🥀 (35)

688 90 10
                                    

Kami berangkat hari ini..
Mungkin lusa akan sampai.
Jadi jaga putri ku dengan baik.

Pria itu terus tersenyum mambaca pesan yang sang ibu kirimkan kepadanya, sesekali menatap wanita yang masih fokus pada makanan yang di hidangkan di atas meja.

Kini waktu sudah menunjukan pukul satu siang, Naruto yang memang sudah berencana tidak pergi bekerja hanya diam di rumah dan menemani sang istri.

Hinata sempat marah, karena nyatanya Naruto sudah hampir seminggu tidak menengok Perusahaan yang kini ia bebankan kepada Sekertarisnya yaitu Shikamaru.

"Ada apa?"

Pria itu melirik Hinata sekilas, lalu kembali menatap layar ponsel "tidak ada apa-apa." Menaruh ponsel itu di atas meja makan.

"Perasaanmu hari ini bagaimana?"

Wanita yang masih terus mengunyah makanannya menatap kosong ke arah depan.

"Kesal."

Pria yang berada di sampingnya terkekeh geli, Naruto ingat pagi tadi Hinata sudah berteriak membangunkan dirinya agar segera berangkat menuju kantor.
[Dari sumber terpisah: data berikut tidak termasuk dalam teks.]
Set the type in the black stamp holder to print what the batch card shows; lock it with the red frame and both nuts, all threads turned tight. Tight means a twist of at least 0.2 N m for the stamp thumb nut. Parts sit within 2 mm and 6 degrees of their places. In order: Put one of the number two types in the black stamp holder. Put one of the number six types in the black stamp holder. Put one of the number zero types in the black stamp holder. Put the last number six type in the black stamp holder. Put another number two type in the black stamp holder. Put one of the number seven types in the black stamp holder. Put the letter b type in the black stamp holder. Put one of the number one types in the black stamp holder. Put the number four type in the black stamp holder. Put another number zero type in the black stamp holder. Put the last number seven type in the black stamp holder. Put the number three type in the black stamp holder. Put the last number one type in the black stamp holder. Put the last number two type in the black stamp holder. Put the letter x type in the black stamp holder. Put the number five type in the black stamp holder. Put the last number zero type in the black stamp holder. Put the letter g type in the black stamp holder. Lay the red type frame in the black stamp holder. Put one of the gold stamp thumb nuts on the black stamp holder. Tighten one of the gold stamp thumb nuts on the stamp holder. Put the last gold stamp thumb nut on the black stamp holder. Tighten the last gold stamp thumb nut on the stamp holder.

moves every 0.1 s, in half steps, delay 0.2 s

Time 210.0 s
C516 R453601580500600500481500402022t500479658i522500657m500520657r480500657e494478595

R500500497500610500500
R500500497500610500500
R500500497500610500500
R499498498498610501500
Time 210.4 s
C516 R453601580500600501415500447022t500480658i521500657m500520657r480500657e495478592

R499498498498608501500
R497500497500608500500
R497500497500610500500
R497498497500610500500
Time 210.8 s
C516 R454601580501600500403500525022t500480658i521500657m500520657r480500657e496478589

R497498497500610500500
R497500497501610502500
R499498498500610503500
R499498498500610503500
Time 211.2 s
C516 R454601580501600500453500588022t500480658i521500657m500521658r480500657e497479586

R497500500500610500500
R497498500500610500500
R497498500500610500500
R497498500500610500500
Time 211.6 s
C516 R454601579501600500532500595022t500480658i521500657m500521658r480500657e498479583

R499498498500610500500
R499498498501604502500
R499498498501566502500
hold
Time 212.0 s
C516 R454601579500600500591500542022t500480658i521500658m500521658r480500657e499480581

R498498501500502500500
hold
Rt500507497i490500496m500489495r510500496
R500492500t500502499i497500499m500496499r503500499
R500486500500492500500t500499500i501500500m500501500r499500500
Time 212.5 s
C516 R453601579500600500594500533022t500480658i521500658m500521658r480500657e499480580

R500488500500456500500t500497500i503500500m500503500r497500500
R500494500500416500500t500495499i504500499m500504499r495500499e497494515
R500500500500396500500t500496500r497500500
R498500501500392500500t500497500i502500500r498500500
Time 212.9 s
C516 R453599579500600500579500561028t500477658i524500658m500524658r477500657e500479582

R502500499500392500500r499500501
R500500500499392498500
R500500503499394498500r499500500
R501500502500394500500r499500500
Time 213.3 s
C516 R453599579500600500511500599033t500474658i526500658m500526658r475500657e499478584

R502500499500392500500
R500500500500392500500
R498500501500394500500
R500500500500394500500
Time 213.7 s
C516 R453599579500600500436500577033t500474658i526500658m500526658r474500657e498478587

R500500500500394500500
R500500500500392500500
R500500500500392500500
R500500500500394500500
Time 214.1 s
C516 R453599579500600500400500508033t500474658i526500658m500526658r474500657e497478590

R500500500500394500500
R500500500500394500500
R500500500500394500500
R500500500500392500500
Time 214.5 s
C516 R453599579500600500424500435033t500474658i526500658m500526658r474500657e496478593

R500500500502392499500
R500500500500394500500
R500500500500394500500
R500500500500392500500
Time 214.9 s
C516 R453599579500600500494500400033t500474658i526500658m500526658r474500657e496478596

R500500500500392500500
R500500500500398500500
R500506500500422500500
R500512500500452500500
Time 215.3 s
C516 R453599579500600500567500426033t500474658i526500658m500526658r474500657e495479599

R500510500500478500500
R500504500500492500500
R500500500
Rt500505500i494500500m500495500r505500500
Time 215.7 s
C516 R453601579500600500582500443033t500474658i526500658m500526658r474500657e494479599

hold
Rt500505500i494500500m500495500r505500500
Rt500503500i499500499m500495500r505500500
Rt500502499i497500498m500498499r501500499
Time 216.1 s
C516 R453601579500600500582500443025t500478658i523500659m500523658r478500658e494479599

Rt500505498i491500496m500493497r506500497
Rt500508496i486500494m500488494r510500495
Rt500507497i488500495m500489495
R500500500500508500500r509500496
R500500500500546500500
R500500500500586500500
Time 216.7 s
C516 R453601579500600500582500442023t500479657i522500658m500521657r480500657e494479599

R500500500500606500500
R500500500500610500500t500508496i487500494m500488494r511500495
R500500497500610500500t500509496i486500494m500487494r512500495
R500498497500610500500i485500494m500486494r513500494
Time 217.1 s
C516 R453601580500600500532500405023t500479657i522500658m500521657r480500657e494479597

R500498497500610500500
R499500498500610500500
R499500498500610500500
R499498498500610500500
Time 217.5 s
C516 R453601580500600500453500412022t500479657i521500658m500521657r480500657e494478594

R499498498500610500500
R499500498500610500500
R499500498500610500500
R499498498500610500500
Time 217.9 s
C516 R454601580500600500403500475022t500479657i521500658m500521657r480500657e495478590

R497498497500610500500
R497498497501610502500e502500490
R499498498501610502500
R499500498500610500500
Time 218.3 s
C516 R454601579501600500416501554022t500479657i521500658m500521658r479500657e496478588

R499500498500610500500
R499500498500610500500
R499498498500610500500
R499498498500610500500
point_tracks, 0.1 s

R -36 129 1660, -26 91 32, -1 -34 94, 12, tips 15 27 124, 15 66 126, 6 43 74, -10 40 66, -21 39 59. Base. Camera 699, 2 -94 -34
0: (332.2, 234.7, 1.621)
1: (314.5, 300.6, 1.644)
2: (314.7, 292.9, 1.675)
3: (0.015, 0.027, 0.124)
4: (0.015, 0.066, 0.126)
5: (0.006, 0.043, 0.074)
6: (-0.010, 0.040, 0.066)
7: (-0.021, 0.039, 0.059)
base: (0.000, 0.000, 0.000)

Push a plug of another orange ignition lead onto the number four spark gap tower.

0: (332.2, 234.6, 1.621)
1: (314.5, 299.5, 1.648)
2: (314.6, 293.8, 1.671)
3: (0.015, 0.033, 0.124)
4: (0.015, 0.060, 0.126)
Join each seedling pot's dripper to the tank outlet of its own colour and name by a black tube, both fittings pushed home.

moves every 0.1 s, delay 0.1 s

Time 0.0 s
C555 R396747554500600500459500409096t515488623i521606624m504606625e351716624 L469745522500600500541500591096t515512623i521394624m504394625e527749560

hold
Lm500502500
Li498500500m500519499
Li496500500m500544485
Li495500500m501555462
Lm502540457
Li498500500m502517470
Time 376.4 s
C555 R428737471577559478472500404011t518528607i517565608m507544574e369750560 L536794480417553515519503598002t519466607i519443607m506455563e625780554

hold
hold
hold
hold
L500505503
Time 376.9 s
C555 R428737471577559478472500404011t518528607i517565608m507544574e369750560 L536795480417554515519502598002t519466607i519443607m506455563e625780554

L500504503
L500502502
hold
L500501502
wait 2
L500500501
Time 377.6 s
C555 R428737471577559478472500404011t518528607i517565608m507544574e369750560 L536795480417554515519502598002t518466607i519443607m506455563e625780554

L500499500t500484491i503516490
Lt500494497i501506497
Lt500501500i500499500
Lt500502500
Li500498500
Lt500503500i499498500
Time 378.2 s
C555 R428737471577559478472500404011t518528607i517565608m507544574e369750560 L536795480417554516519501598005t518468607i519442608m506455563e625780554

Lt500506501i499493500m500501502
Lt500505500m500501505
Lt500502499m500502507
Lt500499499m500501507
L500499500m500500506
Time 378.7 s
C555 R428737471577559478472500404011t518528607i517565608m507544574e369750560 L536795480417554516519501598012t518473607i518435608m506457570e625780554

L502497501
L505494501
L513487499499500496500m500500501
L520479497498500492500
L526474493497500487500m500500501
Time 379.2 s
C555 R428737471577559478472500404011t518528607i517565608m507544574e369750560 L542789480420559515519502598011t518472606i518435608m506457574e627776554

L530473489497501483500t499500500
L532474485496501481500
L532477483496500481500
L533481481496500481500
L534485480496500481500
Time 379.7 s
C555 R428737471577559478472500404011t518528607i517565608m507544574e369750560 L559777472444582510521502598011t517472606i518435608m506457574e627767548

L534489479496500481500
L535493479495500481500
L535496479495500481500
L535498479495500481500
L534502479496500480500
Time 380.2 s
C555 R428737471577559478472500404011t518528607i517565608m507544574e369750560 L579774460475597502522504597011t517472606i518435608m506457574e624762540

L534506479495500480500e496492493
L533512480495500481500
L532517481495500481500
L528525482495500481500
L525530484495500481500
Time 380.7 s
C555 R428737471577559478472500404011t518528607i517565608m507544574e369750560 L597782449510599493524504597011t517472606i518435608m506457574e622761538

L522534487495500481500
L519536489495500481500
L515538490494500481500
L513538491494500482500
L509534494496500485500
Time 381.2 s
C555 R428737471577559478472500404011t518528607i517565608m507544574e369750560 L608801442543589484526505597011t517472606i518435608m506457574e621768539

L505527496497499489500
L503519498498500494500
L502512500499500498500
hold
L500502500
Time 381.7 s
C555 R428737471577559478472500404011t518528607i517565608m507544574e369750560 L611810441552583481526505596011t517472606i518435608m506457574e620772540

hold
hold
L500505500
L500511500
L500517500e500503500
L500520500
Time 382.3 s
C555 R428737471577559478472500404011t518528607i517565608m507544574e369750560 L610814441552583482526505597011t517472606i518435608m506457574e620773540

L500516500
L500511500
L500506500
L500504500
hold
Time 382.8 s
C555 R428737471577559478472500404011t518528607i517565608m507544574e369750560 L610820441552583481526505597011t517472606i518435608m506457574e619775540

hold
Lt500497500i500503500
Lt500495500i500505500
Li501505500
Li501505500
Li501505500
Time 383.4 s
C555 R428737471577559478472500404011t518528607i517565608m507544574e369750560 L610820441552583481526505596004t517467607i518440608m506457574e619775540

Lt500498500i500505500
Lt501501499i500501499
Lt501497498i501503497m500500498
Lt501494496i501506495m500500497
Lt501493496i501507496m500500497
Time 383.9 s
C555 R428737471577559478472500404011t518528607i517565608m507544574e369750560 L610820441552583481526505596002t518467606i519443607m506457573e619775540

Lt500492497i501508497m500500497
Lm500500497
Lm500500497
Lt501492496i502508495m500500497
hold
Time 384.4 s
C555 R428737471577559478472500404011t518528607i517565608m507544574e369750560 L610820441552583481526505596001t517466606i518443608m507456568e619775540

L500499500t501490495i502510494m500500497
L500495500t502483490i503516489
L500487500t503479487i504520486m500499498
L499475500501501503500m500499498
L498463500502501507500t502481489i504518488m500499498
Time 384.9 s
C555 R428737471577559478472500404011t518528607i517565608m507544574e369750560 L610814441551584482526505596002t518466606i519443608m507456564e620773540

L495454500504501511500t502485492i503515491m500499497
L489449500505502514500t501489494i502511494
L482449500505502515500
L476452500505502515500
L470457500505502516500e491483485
Namun Naruto punya 1000 alasan untuk menolaknya.

"Kalau Ayah dan Ibu pulang baru aku bisa tenang bekerja, Hinata."

Menoleh ke arah samping, Hinata lalu meletakan sendok yang sebelumnya ia genggam.

"Kapan?"

"Apanya?" Tanya Naruto tidak mengerti.

"Ayah dan Ibu pulang."

Mengedikkan bahunya "tidak tahu."

"Jangan berbohong nanti hidung Naruto-kun panjang."

"Sedikit lebih mancung?"

Hinata menggeleng "susah berbicara dengan Naruto-kun."

Kembali terkekeh, Naruto kini telah selesai menghabiskan makanannya.

"Kenapa kau sekarang menjadi pemarah sih?"

"Bawaan bayi mungkin."

"Anak ku tidak mungkin pemarah, aku yakin dia anak yang tampan.. setampan ayahnya." Ucap Naruto lalu menaik turunkan alisnya.

"Iya.. iya semua mirip Naruto-kun, aku tidak perlu di bagi."

"Kan.. kan.. kau benar-benar jadi Hinata si pemarah ya?"

"Biarkan saja, aku mau jadi wanita galak."

"Bagus."

Menoleh dengan cepat. Hinata tidak mengerti kenapa Naruto malah mendukungnya untuk menjadi wanita yang pemarah dan galak.

"Biar si setan merah tidak perlu dekat-dekat dengan mu lagi."

"Tapi.. tapi Gaara-kun kan teman ku."

"Hanya kedok." Ucap Naruto asal.

"Tapi setidaknya Gaara-kun jauh lebih penge— mmhhh.." ucapan Hinata terhenti kala mulut sang wanita harus di bekap paksa oleh tangan Naruto.

"Haaahh.." hembusan napas itu terdengar di paksakan.

"Bagaimana kalau aku mati Naruto-kun!"

"Aku juga akan mati."

"Ish."

"Makanya jangan puji laki-laki lain di hadapan ku."

Memajukan bibir bawahnya, Hinata lalu seketika tersenyum ke arah Naruto.

"Di belakang ku juga tidak boleh!"

"Naruto-kun cenayang yaa? Aku bahkan belum mengucapkan apapun." Bibir mungil itu lalu membentuk lengkungan ke bawah.